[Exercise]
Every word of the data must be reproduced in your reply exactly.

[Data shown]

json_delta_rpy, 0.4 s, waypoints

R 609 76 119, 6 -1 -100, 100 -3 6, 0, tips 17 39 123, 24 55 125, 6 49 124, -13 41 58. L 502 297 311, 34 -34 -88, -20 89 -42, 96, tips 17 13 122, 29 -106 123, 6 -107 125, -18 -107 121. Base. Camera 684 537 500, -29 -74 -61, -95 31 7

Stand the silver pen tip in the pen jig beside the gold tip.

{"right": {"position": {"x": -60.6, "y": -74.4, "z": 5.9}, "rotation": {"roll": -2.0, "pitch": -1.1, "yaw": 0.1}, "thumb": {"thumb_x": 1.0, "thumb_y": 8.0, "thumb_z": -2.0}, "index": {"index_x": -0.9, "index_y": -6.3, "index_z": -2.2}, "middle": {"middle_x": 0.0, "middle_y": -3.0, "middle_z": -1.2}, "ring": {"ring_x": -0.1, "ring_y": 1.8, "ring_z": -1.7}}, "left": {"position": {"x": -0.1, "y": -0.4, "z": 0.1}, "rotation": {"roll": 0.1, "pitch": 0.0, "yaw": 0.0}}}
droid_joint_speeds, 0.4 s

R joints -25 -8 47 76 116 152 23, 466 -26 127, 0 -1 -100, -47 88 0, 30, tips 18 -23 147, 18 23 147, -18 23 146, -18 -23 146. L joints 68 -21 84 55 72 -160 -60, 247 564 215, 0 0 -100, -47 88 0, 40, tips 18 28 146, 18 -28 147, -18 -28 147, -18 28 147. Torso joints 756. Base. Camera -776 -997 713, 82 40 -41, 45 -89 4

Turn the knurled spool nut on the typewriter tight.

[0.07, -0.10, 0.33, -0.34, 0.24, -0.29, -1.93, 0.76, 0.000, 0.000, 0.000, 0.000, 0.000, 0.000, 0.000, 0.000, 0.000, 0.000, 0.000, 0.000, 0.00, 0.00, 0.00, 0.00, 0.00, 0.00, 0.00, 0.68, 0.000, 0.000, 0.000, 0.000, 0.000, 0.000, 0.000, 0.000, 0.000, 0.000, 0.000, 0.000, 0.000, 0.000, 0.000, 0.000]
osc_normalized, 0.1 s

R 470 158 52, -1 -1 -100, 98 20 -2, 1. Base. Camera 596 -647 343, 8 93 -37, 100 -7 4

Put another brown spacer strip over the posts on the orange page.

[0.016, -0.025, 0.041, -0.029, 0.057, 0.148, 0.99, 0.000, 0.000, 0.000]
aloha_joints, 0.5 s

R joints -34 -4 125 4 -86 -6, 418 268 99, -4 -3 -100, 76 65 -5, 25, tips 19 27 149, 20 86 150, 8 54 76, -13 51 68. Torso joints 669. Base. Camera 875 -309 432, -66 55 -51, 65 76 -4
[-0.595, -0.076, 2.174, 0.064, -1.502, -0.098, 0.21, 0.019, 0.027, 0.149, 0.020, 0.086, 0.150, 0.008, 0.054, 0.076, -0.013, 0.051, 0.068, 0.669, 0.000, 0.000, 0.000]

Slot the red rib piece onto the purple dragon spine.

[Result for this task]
json_delta_rpy, 0.4 s, waypoints

R 609 76 119, 6 -1 -100, 100 -3 6, 0, tips 17 39 123, 24 55 125, 6 49 124, -13 41 58. L 502 297 311, 34 -34 -88, -20 89 -42, 96, tips 17 13 122, 29 -106 123, 6 -107 125, -18 -107 121. Base. Camera 684 537 500, -29 -74 -61, -95 31 7

Stand the silver pen tip in the pen jig beside the gold tip.

{"right": {"position": {"x": -60.6, "y": -74.4, "z": 5.9}, "rotation": {"roll": -2.0, "pitch": -1.1, "yaw": 0.1}, "thumb": {"thumb_x": 1.0, "thumb_y": 8.0, "thumb_z": -2.0}, "index": {"index_x": -0.9, "index_y": -6.3, "index_z": -2.2}, "middle": {"middle_x": 0.0, "middle_y": -3.0, "middle_z": -1.2}, "ring": {"ring_x": -0.1, "ring_y": 1.8, "ring_z": -1.7}}, "left": {"position": {"x": -0.1, "y": -0.4, "z": 0.1}, "rotation": {"roll": 0.1, "pitch": 0.0, "yaw": 0.0}}}
droid_joint_speeds, 0.4 s

R joints -25 -8 47 76 116 152 23, 466 -26 127, 0 -1 -100, -47 88 0, 30, tips 18 -23 147, 18 23 147, -18 23 146, -18 -23 146. L joints 68 -21 84 55 72 -160 -60, 247 564 215, 0 0 -100, -47 88 0, 40, tips 18 28 146, 18 -28 147, -18 -28 147, -18 28 147. Torso joints 756. Base. Camera -776 -997 713, 82 40 -41, 45 -89 4

Turn the knurled spool nut on the typewriter tight.

[0.07, -0.10, 0.33, -0.34, 0.24, -0.29, -1.93, 0.76, 0.000, 0.000, 0.000, 0.000, 0.000, 0.000, 0.000, 0.000, 0.000, 0.000, 0.000, 0.000, 0.00, 0.00, 0.00, 0.00, 0.00, 0.00, 0.00, 0.68, 0.000, 0.000, 0.000, 0.000, 0.000, 0.000, 0.000, 0.000, 0.000, 0.000, 0.000, 0.000, 0.000, 0.000, 0.000, 0.000]
osc_normalized, 0.1 s

R 470 158 52, -1 -1 -100, 98 20 -2, 1. Base. Camera 596 -647 343, 8 93 -37, 100 -7 4

Put another brown spacer strip over the posts on the orange page.

[0.016, -0.025, 0.041, -0.029, 0.057, 0.148, 0.99, 0.000, 0.000, 0.000]
aloha_joints, 0.5 s

R joints -34 -4 125 4 -86 -6, 418 268 99, -4 -3 -100, 76 65 -5, 25, tips 19 27 149, 20 86 150, 8 54 76, -13 51 68. Torso joints 669. Base. Camera 875 -309 432, -66 55 -51, 65 76 -4
[-0.595, -0.076, 2.174, 0.064, -1.502, -0.098, 0.21, 0.019, 0.027, 0.149, 0.020, 0.086, 0.150, 0.008, 0.054, 0.076, -0.013, 0.051, 0.068, 0.669, 0.000, 0.000, 0.000]

Slot the red rib piece onto the purple dragon spine.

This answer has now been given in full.